The Fourth Industrial Revolution (4IR) is the banner name covering advances being made in areas like artificial intelligence, augmented reality, biogenetic engineering, and the internet, to name a few. More simply put, 4IR covers the way in which our world is moving from a purely physically industrial planet to one in which the lines between digital, biological, and physical technologies are overlapped.

Data is king

With the advent of social media, businesses and organizations found a main line directly to their customers consciousness. Now all our decisions are tracked across the internet, every time we search for something on Google, like a photo or make a comment, that data is collected and fed into algorithms that in turn offer more targeted ads, based on what we like to see and our predictability of making a purchasing.
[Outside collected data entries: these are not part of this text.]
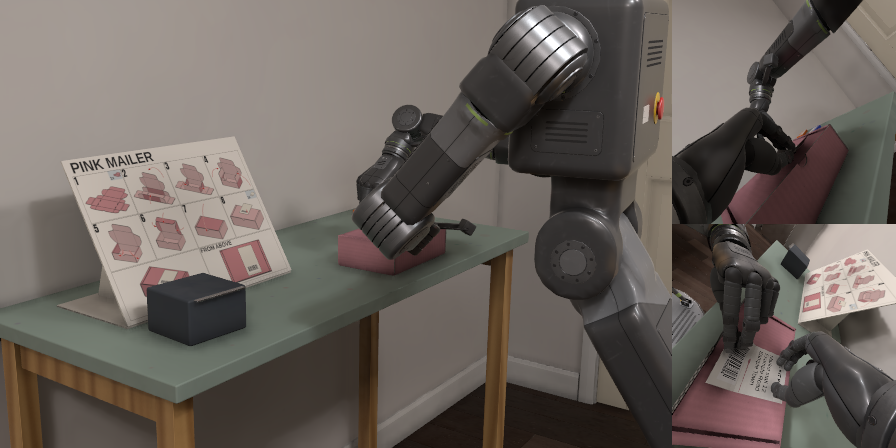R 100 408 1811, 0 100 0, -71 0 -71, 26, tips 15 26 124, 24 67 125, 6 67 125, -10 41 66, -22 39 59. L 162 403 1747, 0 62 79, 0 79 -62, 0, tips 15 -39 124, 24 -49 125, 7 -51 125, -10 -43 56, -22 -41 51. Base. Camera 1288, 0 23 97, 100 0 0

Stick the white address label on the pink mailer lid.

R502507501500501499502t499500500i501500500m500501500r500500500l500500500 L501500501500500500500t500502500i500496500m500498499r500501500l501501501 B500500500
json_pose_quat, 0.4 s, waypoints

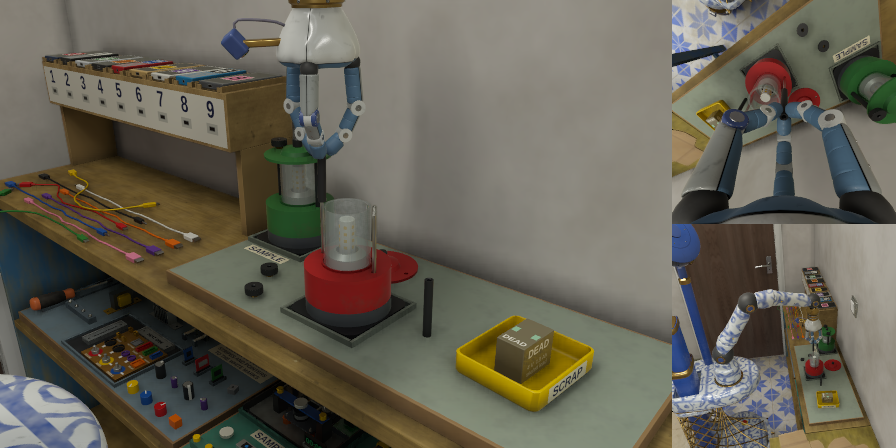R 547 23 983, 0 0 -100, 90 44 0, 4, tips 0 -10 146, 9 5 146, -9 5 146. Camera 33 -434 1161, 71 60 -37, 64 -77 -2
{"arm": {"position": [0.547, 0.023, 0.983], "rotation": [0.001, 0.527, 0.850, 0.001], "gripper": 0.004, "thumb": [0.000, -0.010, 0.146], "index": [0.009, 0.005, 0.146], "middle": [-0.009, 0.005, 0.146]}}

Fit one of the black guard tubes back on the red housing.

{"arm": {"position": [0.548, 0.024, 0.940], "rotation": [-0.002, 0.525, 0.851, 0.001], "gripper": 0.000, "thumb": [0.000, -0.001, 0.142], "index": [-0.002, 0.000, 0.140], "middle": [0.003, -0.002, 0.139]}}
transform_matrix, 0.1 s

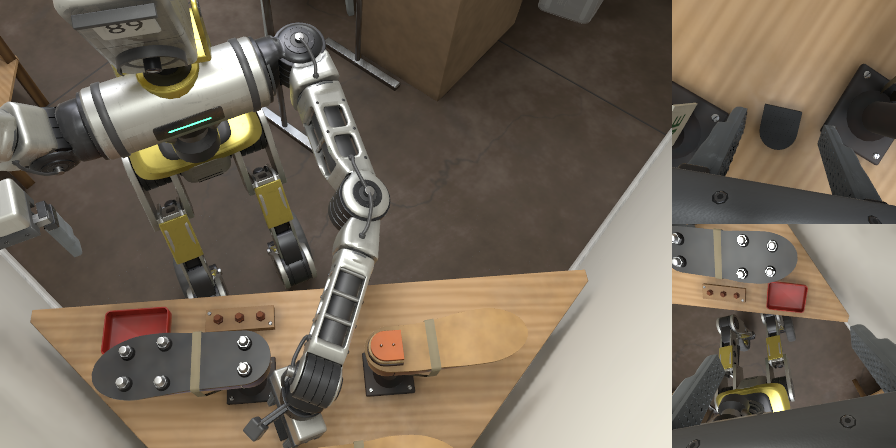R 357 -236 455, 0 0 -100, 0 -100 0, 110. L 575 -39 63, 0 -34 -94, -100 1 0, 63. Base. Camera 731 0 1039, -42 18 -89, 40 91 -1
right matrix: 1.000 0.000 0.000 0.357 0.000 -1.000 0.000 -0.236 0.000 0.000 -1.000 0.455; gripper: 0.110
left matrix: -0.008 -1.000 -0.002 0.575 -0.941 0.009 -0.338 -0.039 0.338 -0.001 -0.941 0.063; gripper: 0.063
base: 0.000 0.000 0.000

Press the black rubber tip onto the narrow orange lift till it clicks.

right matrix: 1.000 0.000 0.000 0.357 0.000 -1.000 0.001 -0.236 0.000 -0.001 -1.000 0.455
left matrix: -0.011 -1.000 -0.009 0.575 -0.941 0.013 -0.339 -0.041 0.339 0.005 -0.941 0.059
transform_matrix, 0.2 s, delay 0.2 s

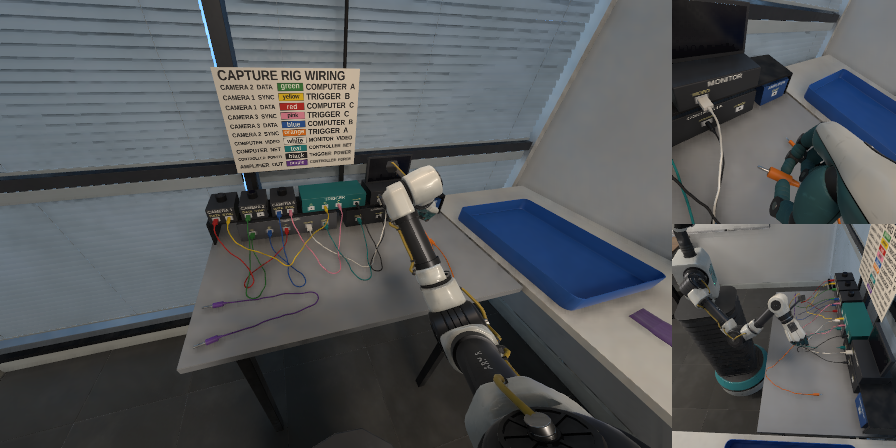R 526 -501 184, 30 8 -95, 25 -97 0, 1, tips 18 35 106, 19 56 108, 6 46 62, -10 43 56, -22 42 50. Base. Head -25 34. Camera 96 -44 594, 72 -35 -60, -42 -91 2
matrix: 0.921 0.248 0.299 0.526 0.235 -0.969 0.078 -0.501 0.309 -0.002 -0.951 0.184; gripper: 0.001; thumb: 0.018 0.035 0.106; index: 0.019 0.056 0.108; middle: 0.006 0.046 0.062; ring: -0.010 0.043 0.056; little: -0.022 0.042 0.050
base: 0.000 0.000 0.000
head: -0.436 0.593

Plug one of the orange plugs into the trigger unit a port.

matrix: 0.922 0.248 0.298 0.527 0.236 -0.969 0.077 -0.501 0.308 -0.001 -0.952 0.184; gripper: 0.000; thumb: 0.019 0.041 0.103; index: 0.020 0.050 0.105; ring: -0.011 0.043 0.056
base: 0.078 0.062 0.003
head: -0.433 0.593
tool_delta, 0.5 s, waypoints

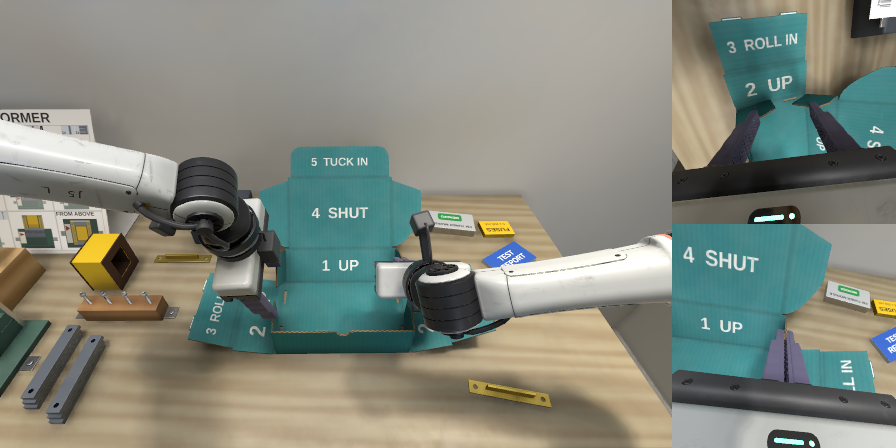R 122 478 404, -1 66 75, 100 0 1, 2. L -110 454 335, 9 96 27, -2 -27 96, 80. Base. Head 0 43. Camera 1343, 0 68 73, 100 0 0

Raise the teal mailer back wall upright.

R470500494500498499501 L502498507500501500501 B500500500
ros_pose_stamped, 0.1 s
The amount of data being collected is enormous, even in some instances the time to the micro-second we spend paused on an ad or picture while scrolling, and factors into what we are likely to be shown next.

Individual alignment

At one level, this might be of great benefit for advertisers and data gatherers, and even for the general public in terms of accessibility to desired content. However, the conversation might be different if we begin to centre it around the concept of values. It has never been easier for organisations to reach us with their messages, but to what extent does their influence apply to the things we believe in and value?

There is proven power in brand alignment. When we feel aligned with an organization’s values, we are more likely to spend with them, talk about them and remain loyal to their brand. But are we aligned to the authentic reality of that brand image? Or merely to a carefully tailored presentation that targets us cleverly and, perhaps, individually.

Do you see your favourite brands in the same way as somebody else and is it possible that you falsely assume that the same picture is being shown to everybody in a consistent way when it might not be?

Putting Data to Use

Use of data isn’t always an insidious erosion of our personal freedom. Often, people accept the data being gathered as the price they pay for better and more intuitive services. They trust and feel aligned to that organization’s purpose. Businesses like Netflix for example, spend millions on data collection and algorithm generation, to offer better content choices to their customers.

This kind of personalisation means almost everyone is individually seeing the kind of content they are likely to watch without having to do a lot of scrolling and searching for it.

Developing features like ‘continue watching’ also help develop customer experience by making us feel more in control of the platform, and thus able to drop in and out at our leisure; if it makes us feel good, we are far more likely to do it. It serves Netflix too, in the billions of dollars in savings they achieve through retaining loyal customers. For some of Netflix’s competitors. where content is not as accessible and intuitive, this is a serious disadvantage.

Customer Alignment and Trust

As more people become aware of the volume of data being collected about them, they begin to feel more uncertain about whether or not their trust has been put in the right places. With 83% of people believing that trust is the cornerstone of the digital economy.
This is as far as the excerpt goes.